People with miliary skin TB are usually visibly unwell, with fever, weight loss, fatigue, and poor appetite. This form is not subtle or isolated the way other types of skin TB can be.

TB Gumma: Deep Abscesses

TB gumma, or metastatic tuberculous abscess, forms when bacteria spread through the bloodstream and lodge in the deep tissue beneath the skin. It primarily affects malnourished children and immunocompromised adults. The lesions present as firm nodules deep under the skin that eventually soften, break open, and form draining ulcers, similar in appearance to scrofuloderma but without an obvious underlying infected lymph node or bone.

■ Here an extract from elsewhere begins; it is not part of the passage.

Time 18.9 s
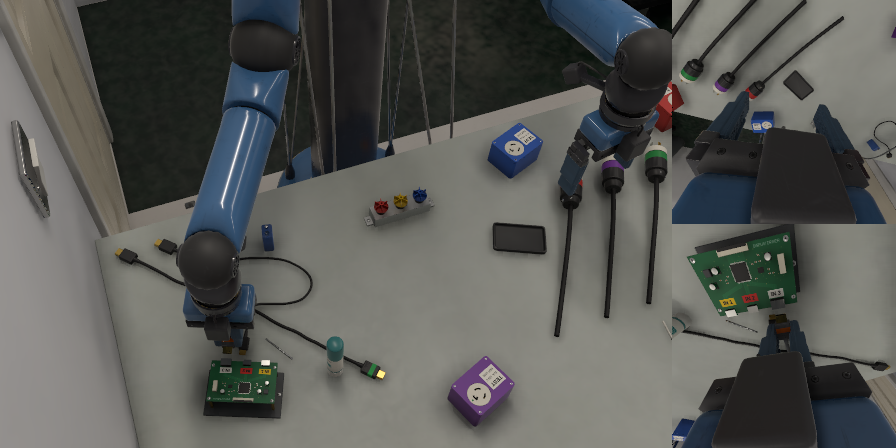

Why Skin TB Is Difficult to Diagnose

Many forms of skin TB mimic other, more common conditions. Warty TB can look like psoriasis, warts, or precancerous skin patches. Lupus vulgaris is often confused with sarcoidosis, chronic discoid lupus, or fungal infections. Scrofuloderma can resemble hidradenitis suppurativa or deep fungal infections. Even syphilis and leishmaniasis enter the list of look-alikes.

Standard lab tests are not always reliable. In one study of skin biopsy specimens, the classic acid-fast stain detected TB bacteria in only 30% of cases. Culturing the bacteria performed better at 60%, but cultures take weeks to grow. DNA-based testing (PCR) was the most sensitive at 85%, catching nearly a third of cases that both staining and culture missed. A skin biopsy is typically necessary, and often multiple tests are run in combination to reach a diagnosis.

What Treatment Looks Like

Skin TB is treated with the same multi-drug antibiotic regimens used for pulmonary TB, typically lasting 6 months or longer. The same combination of antibiotics used for lung TB targets the bacteria in skin lesions. Most forms of skin TB respond well to treatment, though healing often leaves scars, particularly with scrofuloderma and papulonecrotic tuberculid. Tuberculid forms also improve because treatment eliminates the underlying TB infection driving the immune reaction.

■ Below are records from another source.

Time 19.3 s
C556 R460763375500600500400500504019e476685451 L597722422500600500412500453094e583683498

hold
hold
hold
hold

Because skin TB lesions grow slowly and are often painless, people sometimes live with them for months or years before getting a diagnosis. The appearance alone is rarely enough for a definitive answer, so if you notice a persistent, slowly expanding plaque, a non-healing ulcer, or draining nodules over a lymph node, those are patterns worth getting evaluated, particularly if you have risk factors like prior TB exposure or a weakened immune system.